Molecular basis of the PED/PEA15 interaction with the C-terminal fragment of phospholipase D1 revealed by NMR spectroscopy.

Biochimica et biophysica acta (2013-04-24)
Biancamaria Farina, Nunzianna Doti, Luciano Pirone, Gaetano Malgieri, Emilia M Pedone, Menotti Ruvo, Roberto Fattorusso
摘要

PED/PEA15 is a small protein involved in many protein-protein interactions that modulates the function of a number of key cellular effectors involved in major cell functions, including apoptosis, proliferation and glucose metabolism.

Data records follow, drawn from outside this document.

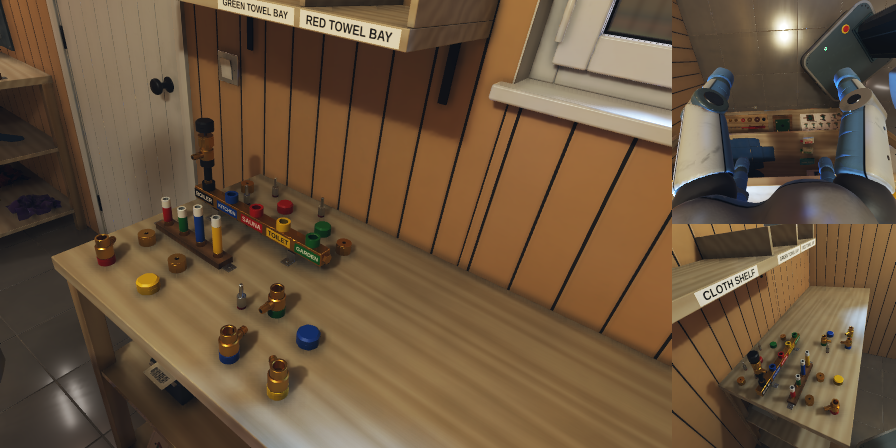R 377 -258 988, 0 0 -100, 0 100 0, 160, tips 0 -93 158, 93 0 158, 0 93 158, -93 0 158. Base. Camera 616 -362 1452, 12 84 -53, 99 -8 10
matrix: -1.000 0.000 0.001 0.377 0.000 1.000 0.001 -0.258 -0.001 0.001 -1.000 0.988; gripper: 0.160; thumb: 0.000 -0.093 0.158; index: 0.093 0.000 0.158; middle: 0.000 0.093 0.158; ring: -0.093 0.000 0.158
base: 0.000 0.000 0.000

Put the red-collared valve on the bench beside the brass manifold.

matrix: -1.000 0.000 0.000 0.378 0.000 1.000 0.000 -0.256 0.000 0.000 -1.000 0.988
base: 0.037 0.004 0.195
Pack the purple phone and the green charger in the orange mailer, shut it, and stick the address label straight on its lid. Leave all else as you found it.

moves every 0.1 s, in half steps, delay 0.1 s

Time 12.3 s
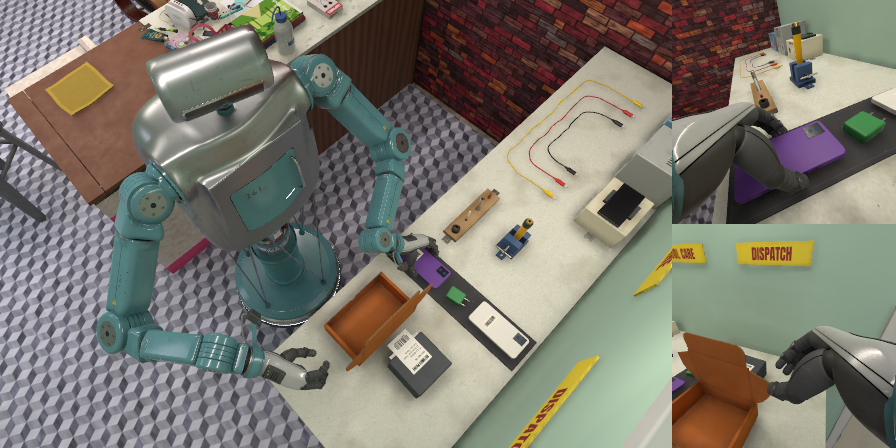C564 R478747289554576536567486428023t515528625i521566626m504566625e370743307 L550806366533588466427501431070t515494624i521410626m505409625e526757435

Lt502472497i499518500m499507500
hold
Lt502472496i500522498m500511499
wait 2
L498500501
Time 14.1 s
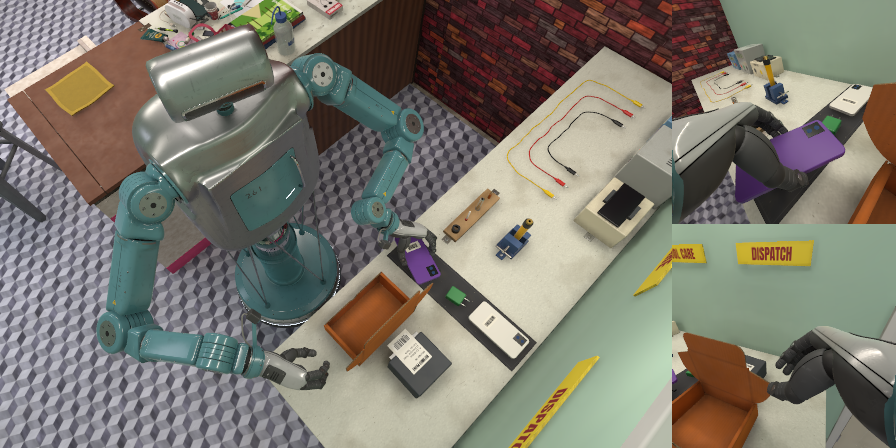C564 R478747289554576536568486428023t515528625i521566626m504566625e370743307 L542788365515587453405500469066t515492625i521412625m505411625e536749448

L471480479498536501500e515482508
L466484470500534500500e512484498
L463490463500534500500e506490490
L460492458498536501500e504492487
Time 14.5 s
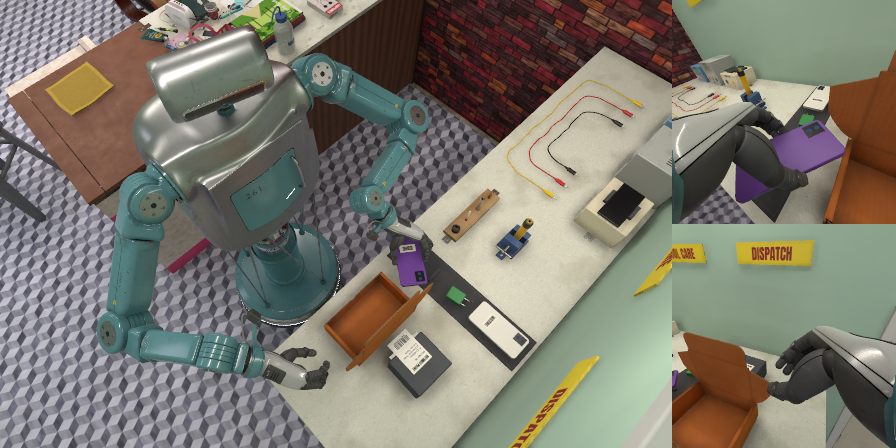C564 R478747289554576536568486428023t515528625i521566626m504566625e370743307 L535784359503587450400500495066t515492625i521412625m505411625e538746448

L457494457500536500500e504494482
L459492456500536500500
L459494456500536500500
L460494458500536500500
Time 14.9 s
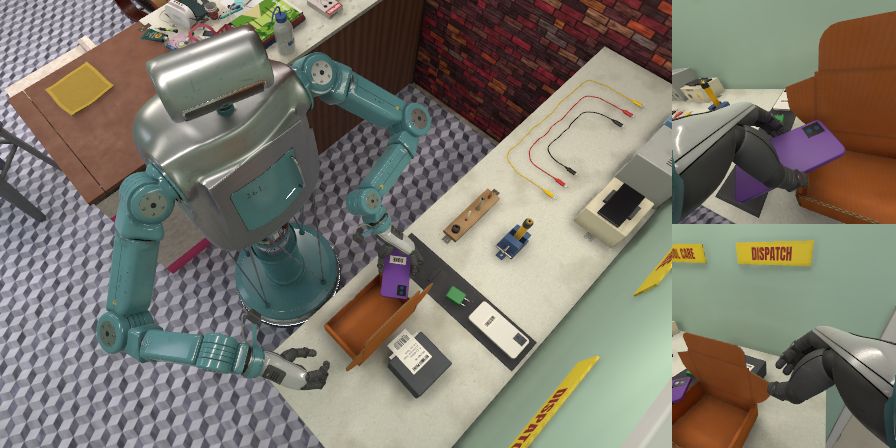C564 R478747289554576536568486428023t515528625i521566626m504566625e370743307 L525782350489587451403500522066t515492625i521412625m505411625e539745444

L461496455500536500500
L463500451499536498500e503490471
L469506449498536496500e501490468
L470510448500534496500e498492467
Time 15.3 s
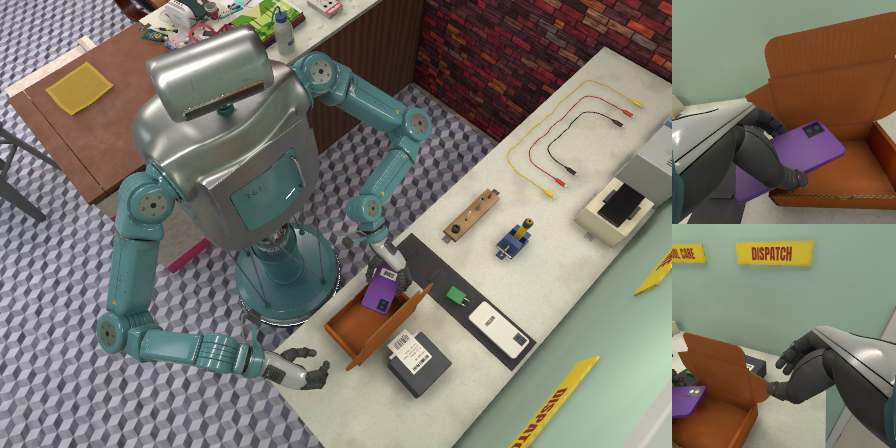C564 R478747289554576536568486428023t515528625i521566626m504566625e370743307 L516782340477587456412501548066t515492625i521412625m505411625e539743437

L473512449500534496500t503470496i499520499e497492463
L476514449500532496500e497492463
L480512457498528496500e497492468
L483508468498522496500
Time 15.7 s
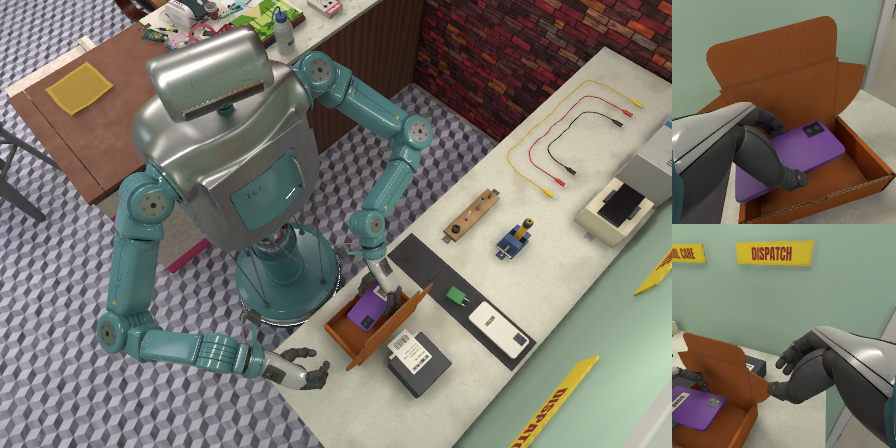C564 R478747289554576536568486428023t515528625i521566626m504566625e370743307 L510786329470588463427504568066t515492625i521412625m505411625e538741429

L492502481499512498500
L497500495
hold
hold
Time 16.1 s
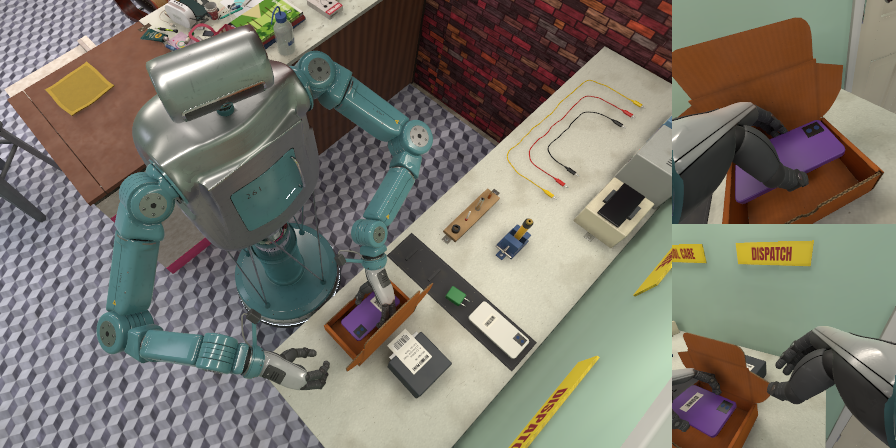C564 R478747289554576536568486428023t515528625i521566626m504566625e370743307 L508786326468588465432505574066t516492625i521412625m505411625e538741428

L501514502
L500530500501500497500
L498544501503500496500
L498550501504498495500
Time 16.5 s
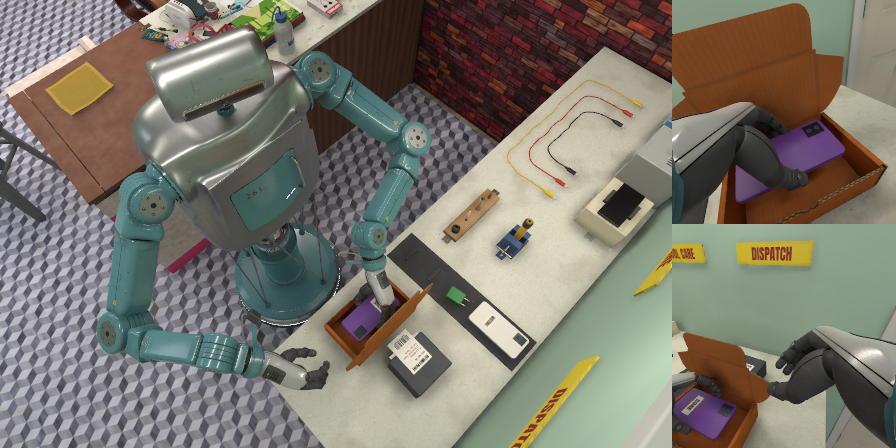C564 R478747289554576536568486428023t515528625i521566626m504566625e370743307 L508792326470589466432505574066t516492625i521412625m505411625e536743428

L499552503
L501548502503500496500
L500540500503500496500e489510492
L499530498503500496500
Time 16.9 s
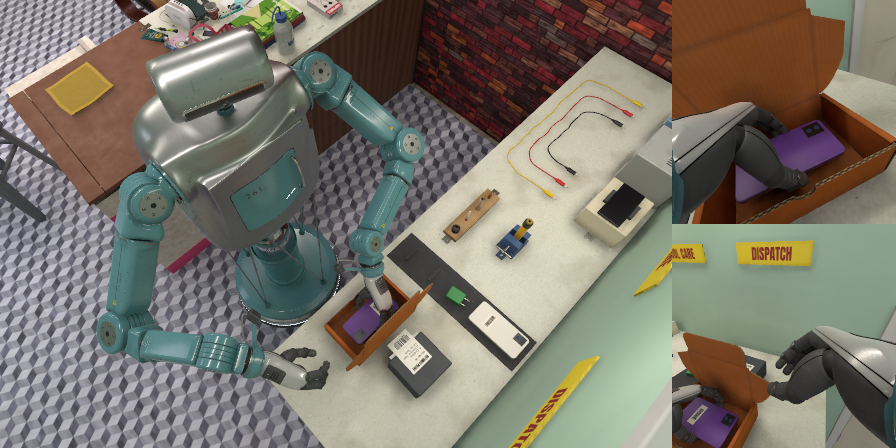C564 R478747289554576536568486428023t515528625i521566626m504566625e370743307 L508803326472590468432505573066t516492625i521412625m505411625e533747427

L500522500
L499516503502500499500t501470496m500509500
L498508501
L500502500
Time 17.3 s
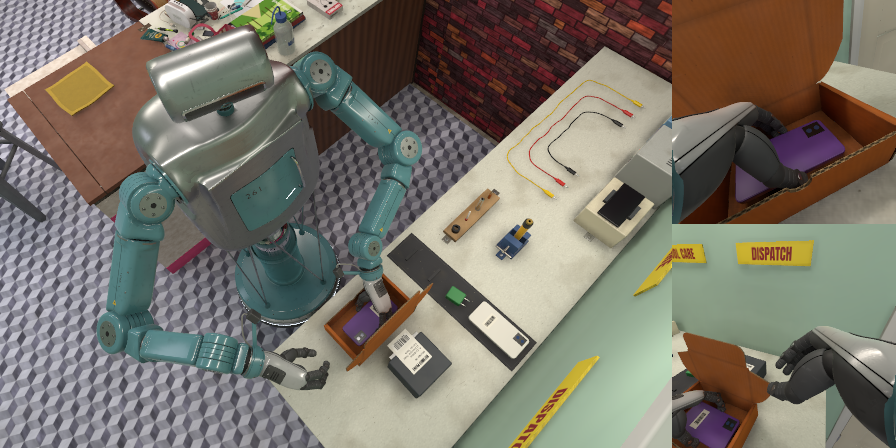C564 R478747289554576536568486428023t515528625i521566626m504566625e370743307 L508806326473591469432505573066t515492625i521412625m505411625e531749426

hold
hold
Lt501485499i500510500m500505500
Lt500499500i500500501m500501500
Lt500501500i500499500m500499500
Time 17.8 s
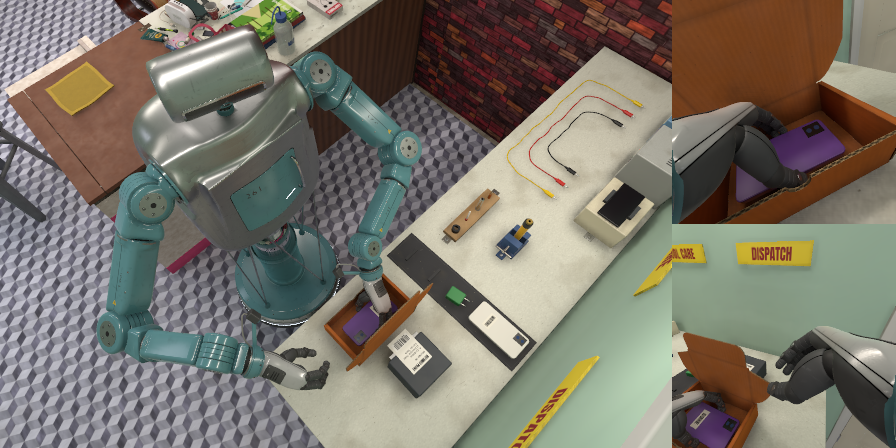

In particular, PED/PEA15 interacts with the phospholipase D (PLD) isoforms 1 and 2 increasing protein kinase C-α isoform activity and affects both insulin-stimulated glucose transport and glucose-stimulated insulin secretion. The C-terminal portion (residues 712-1074) of PLD1, named D4, is still able to interact with PED/PEA15. In this study we characterized, by means of NMR spectroscopy, the molecular interaction of PED/PEA15 with D4α, a smaller region of D4, encompassing residues 712-818, shown to have the same affinity for PED/PEA15 and to induce the same effects as D4 in PED/PEA15-overexpressing cells. Chemical shift perturbation (CSP) studies allowed to define D4α binding site of PED/PEA15 and to identify a smaller region likely affected by an allosteric effect. Moreover, ELISA-like experiments showed that three 20-mer overlapping synthetic peptides, covering the 762-801 region of D4α, strongly inhibit PED/PEA15-D4α interaction through their binding to PED/PEA15 with KDs in low micromolar range. Finally, molecular details of the interaction of PED/PEA15 with one of the three peptides have been revealed by CSP and saturation transfer difference (STD) analyses.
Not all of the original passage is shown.